What do you think are the most important steps for companies to take when launching an IPO in volatile times, and how can they best mitigate risk?
JW: It is most important to appoint the right advisers. I do put that quite high on the list: it is essential to have a team on board at an early stage that will work with your management team to guide you through the process.
In addition, the volatility of the market means you have to be flexible. It’s important for companies to develop an IPO strategy, but also to have a Plan B and Plan C, because the volatility means that no matter how good the company, no matter how good the story and the management team, there may be instances where you just can’t get an IPO right away and you have to look at an alternative for raising funds.
If the markets just aren’t there, because there’s no investor confidence, you need to have the alternatives, whether it’s a private placement, a private equity play or a trade sale.

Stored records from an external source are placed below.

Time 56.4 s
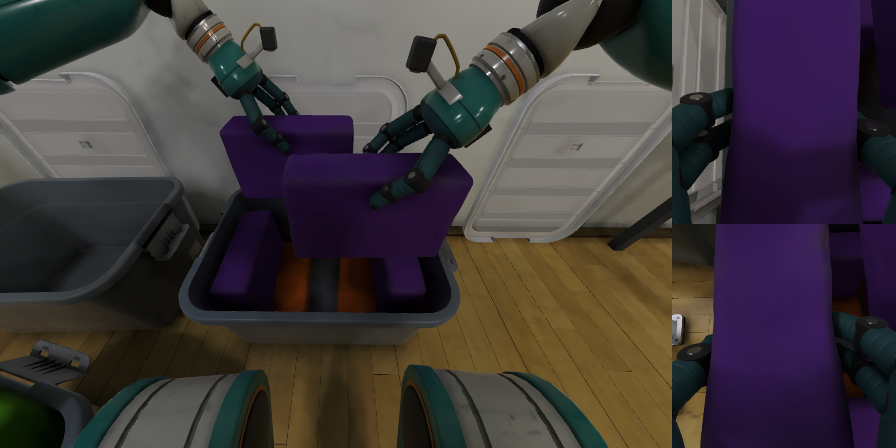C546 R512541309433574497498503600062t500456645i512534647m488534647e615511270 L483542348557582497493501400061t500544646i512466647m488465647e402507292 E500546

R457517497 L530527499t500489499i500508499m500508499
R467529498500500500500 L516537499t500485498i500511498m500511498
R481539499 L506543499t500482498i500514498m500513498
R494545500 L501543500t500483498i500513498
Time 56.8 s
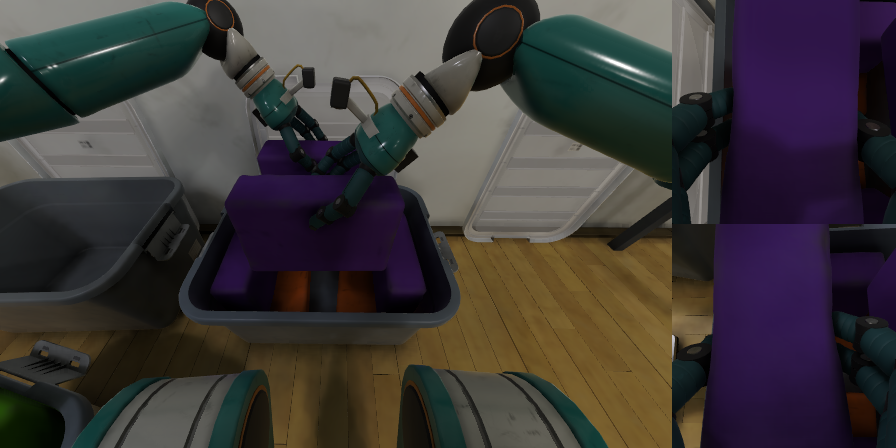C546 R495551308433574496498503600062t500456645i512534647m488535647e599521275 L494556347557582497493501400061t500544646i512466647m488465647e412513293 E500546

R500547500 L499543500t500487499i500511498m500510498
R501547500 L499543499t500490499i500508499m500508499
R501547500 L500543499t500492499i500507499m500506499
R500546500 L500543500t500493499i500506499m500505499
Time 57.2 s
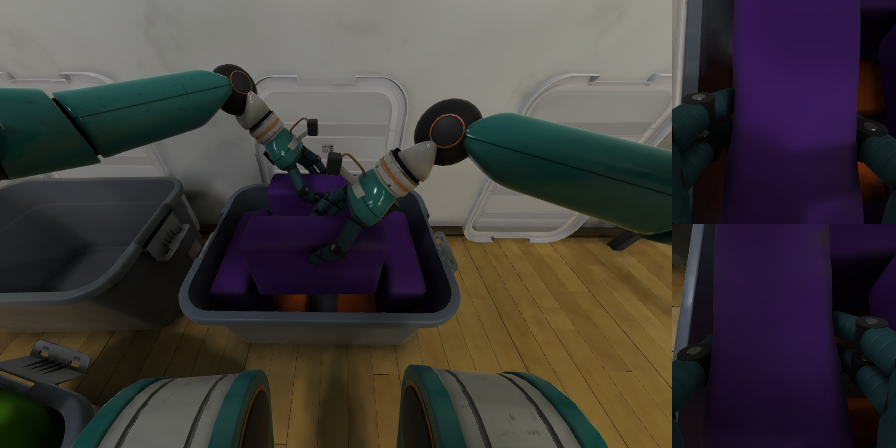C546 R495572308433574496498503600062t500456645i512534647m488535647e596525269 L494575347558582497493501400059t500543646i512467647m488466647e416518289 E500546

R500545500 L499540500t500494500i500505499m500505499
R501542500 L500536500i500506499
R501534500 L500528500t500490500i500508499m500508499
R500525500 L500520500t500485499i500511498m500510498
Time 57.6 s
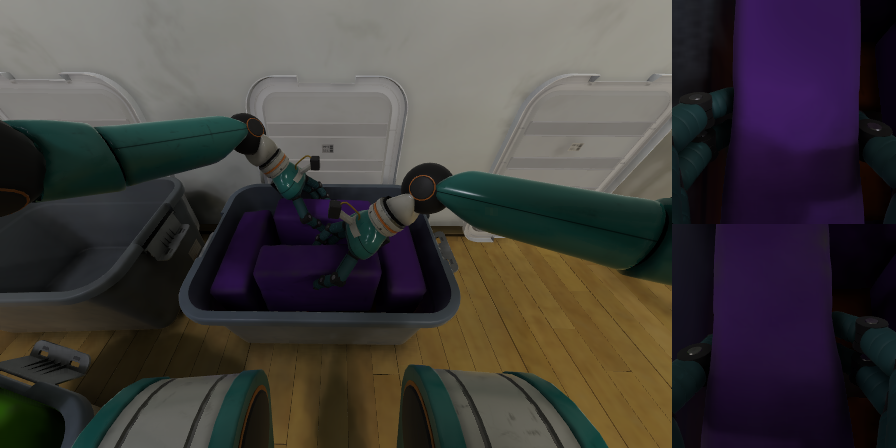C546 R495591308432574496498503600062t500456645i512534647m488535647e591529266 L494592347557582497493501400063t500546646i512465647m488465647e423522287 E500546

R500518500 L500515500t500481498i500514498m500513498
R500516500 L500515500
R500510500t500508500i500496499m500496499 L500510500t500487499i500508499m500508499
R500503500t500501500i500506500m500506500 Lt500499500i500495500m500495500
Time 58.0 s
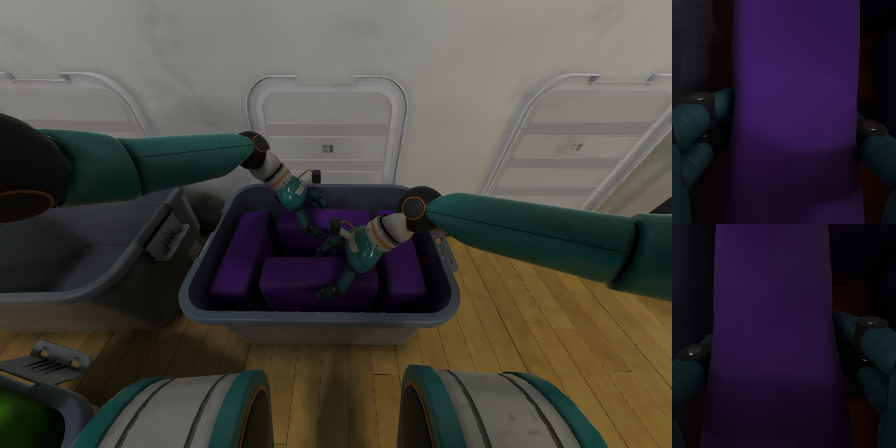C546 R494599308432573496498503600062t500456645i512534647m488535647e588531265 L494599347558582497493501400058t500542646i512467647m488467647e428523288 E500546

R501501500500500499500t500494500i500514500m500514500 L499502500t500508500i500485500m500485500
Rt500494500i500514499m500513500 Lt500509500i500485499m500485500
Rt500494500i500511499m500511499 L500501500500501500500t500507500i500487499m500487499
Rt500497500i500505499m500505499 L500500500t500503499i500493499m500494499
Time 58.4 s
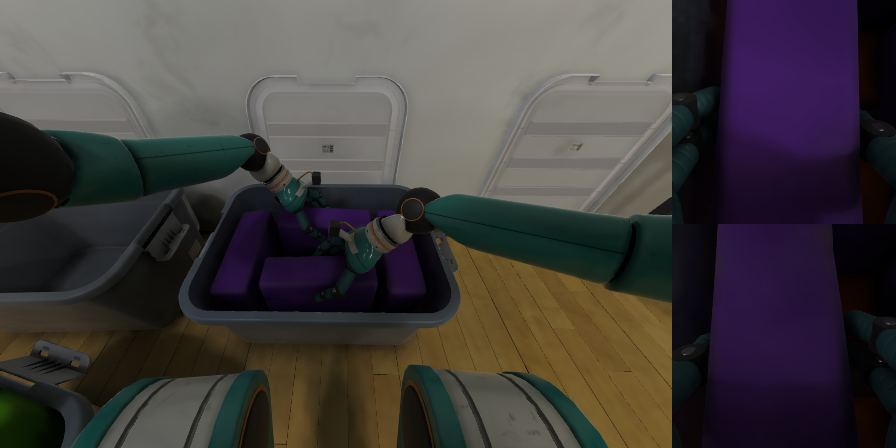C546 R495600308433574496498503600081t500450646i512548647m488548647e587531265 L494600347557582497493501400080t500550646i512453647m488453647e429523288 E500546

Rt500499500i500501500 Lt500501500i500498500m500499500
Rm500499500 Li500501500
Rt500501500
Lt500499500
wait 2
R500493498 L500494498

What are the common reasons for IPOs to fail and what can companies do to avoid making these mistakes?
JW: One of the most common reasons is a failure to embrace the disclosure requirement fully. Companies have to recognise that in going public, there is quite an airing of the company and, therefore, they have to be ready to disclose everything and embrace appropriate governance standards.
But more often than not, IPOs fail because they’re not priced at the right level or because they’re overly optimistic with the price and they underestimate the interest at the time or the investor confidence at the time. How do you avoid that? Well, you need to do a thorough analysis of the market and the investors that you’re expecting.